Nyarko Eric, Agyemang Edmund Fosu, Ameho Ebenezer Kwesi, Agyekum Louis, Gutiérrez José María, Fernandez Eduardo Alberto
Department of Statistics and Actuarial Science, College of Basic and Applied Sciences, University of Ghana, Legon, Accra, Ghana.
School of Mathematical and Statistical Science, College of Sciences, University of Texas Rio Grande Valley, Edinburg, Texas, United States of America.
PLoS Negl Trop Dis. 2024 Dec 13;18(12):e0012736. doi: 10.1371/journal.pntd.0012736. eCollection 2024 Dec.
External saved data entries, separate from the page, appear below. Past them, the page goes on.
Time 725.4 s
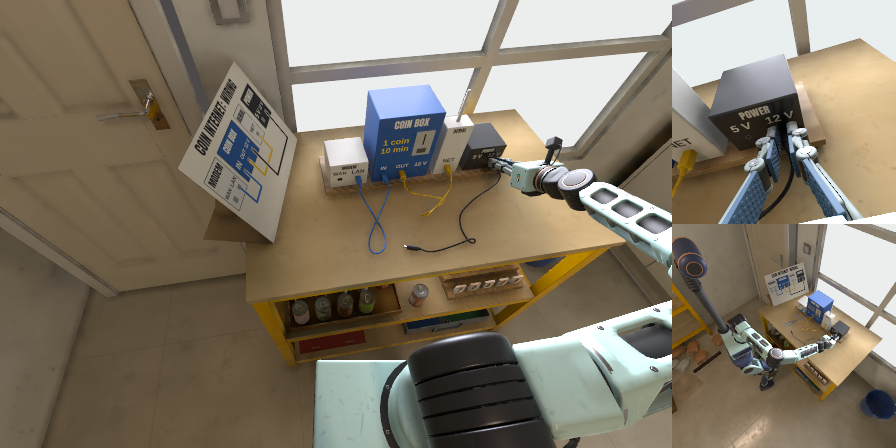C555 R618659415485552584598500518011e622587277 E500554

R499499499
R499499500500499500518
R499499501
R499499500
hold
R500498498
Snakebite envenoming is a serious condition that affects 2.5 million people and causes 81,000-138,000 deaths every year, particularly in tropical and subtropical regions. The World Health Organization has set a goal to halve the deaths and disabilities related to snakebite envenoming by 2030. However, significant challenges in achieving this goal include a lack of robust research evidence related to snakebite incidence and treatment, particularly in sub-Saharan Africa. This study aimed to combine established methodologies with the latest tools in Artificial Intelligence to assess the barriers to effective snakebite treatment in Ghana.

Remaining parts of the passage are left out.